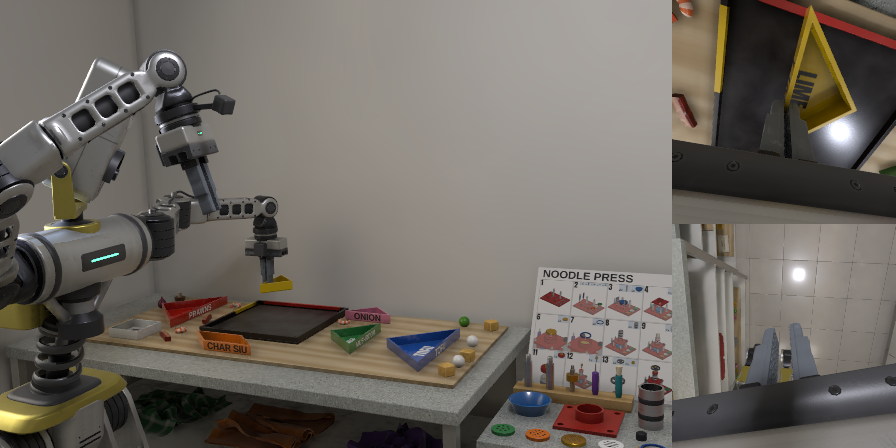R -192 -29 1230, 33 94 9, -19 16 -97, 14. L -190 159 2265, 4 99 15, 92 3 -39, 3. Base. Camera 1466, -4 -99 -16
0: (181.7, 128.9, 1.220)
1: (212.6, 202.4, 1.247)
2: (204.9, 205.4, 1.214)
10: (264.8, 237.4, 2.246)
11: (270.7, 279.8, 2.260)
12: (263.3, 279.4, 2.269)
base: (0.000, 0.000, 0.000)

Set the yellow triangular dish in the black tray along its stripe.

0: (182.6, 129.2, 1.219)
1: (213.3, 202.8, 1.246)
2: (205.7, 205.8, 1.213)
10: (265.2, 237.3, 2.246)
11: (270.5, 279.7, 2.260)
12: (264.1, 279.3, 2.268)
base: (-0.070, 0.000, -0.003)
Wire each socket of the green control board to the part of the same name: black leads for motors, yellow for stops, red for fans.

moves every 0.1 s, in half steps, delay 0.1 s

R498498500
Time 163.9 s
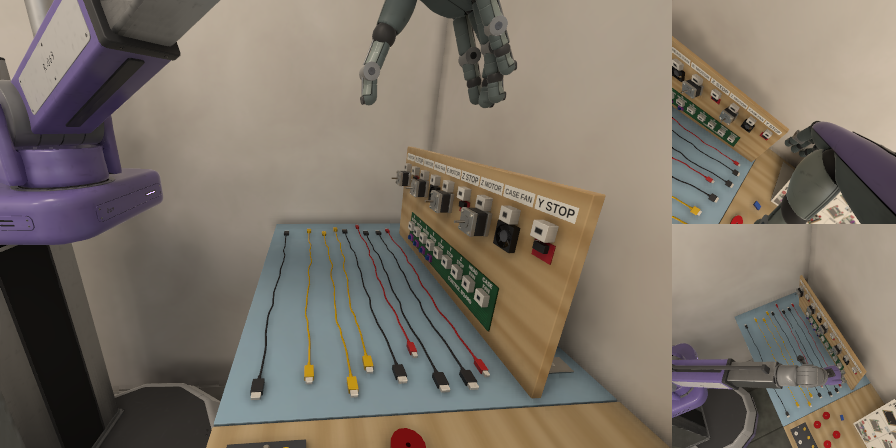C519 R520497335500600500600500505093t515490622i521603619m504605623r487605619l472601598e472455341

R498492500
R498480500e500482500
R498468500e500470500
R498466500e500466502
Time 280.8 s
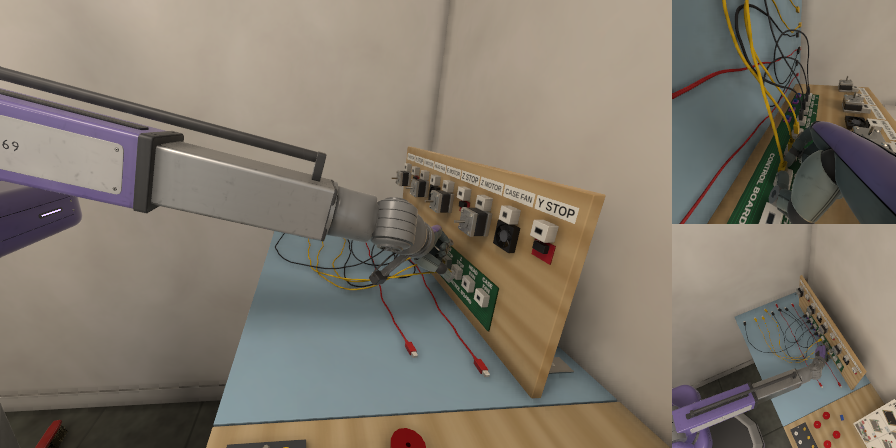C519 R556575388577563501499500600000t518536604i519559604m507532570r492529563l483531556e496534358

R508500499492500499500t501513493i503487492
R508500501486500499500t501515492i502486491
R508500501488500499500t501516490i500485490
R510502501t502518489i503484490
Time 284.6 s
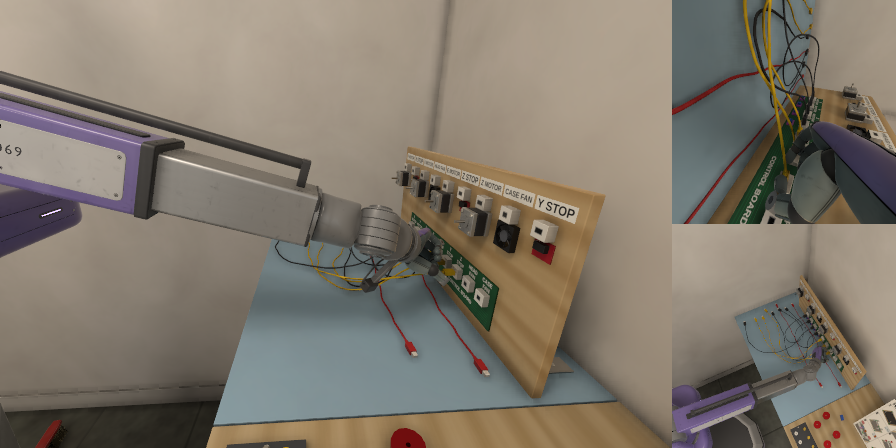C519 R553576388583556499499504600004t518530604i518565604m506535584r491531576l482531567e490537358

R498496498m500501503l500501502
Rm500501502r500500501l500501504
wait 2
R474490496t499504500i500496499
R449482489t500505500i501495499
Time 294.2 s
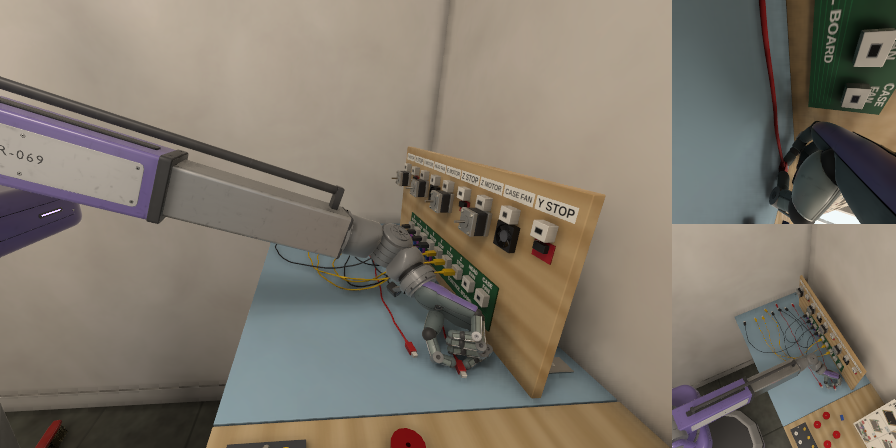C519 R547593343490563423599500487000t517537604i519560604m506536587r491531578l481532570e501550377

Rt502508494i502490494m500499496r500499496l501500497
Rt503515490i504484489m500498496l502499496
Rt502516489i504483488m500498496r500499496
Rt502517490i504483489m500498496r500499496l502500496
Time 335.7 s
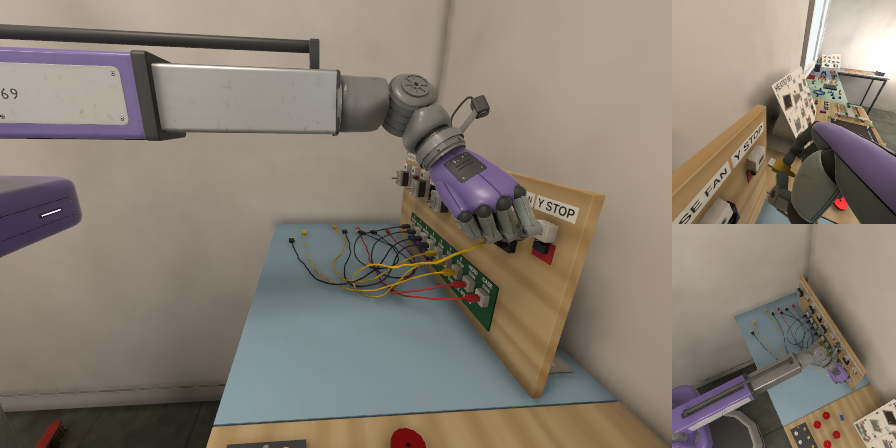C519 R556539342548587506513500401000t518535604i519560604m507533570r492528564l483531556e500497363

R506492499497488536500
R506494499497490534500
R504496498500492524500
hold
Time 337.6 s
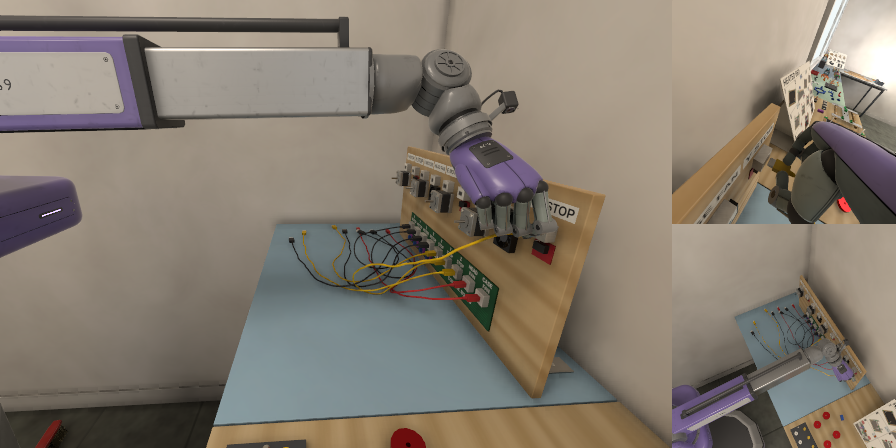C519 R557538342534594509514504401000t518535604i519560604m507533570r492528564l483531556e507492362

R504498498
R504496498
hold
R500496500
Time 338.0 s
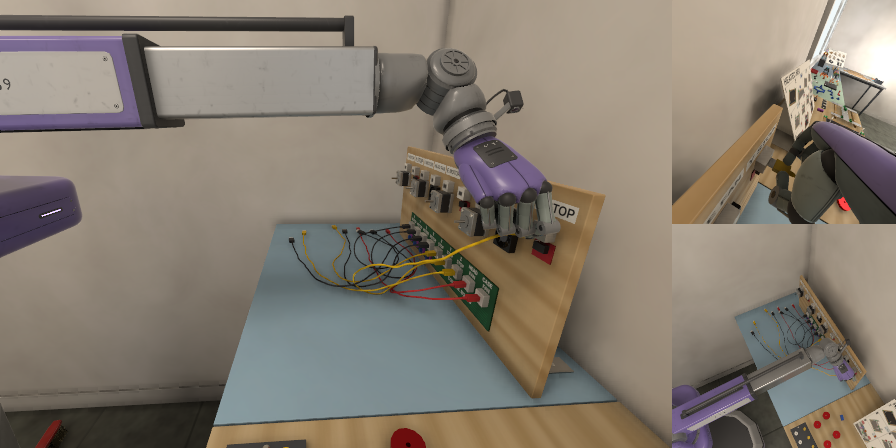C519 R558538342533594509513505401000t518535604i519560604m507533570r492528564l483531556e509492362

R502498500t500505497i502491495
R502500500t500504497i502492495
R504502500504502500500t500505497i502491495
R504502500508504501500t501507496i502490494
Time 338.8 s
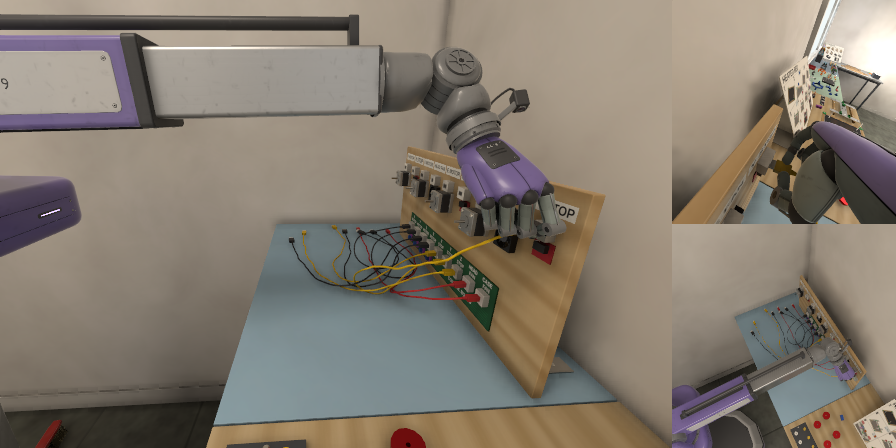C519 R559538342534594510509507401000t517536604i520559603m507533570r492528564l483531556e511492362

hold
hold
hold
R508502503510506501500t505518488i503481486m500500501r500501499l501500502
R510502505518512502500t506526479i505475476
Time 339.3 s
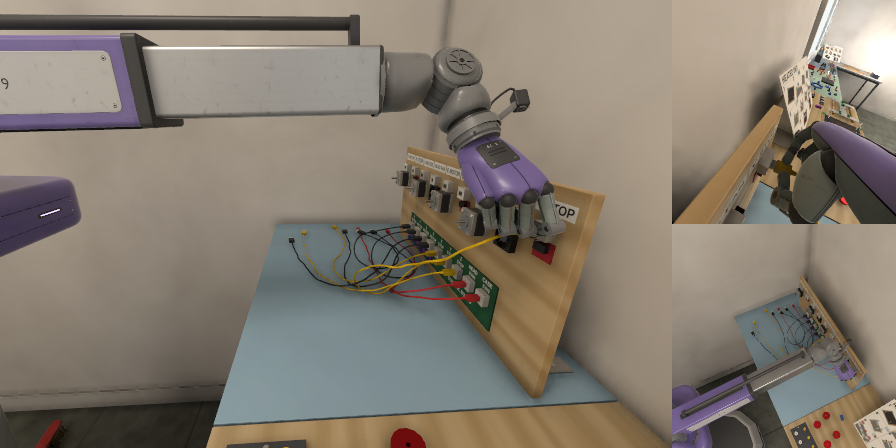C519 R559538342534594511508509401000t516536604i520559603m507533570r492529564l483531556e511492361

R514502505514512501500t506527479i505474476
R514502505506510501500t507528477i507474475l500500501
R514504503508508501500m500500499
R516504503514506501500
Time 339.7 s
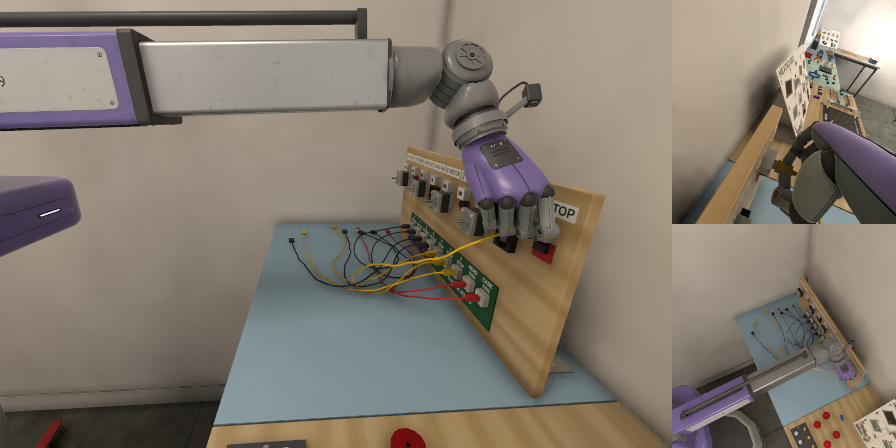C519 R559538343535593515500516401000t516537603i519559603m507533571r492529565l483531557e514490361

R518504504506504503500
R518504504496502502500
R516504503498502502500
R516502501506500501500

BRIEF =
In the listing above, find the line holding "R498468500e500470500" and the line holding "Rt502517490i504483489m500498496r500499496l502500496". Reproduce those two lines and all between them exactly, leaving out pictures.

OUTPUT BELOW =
R498468500e500470500
R498466500e500466502
Time 280.8 s
C519 R556575388577563501499500600000t518536604i519559604m507532570r492529563l483531556e496534358

R508500499492500499500t501513493i503487492
R508500501486500499500t501515492i502486491
R508500501488500499500t501516490i500485490
R510502501t502518489i503484490
Time 284.6 s
C519 R553576388583556499499504600004t518530604i518565604m506535584r491531576l482531567e490537358

R498496498m500501503l500501502
Rm500501502r500500501l500501504
wait 2
R474490496t499504500i500496499
R449482489t500505500i501495499
Time 294.2 s
C519 R547593343490563423599500487000t517537604i519560604m506536587r491531578l481532570e501550377

Rt502508494i502490494m500499496r500499496l501500497
Rt503515490i504484489m500498496l502499496
Rt502516489i504483488m500498496r500499496
Rt502517490i504483489m500498496r500499496l502500496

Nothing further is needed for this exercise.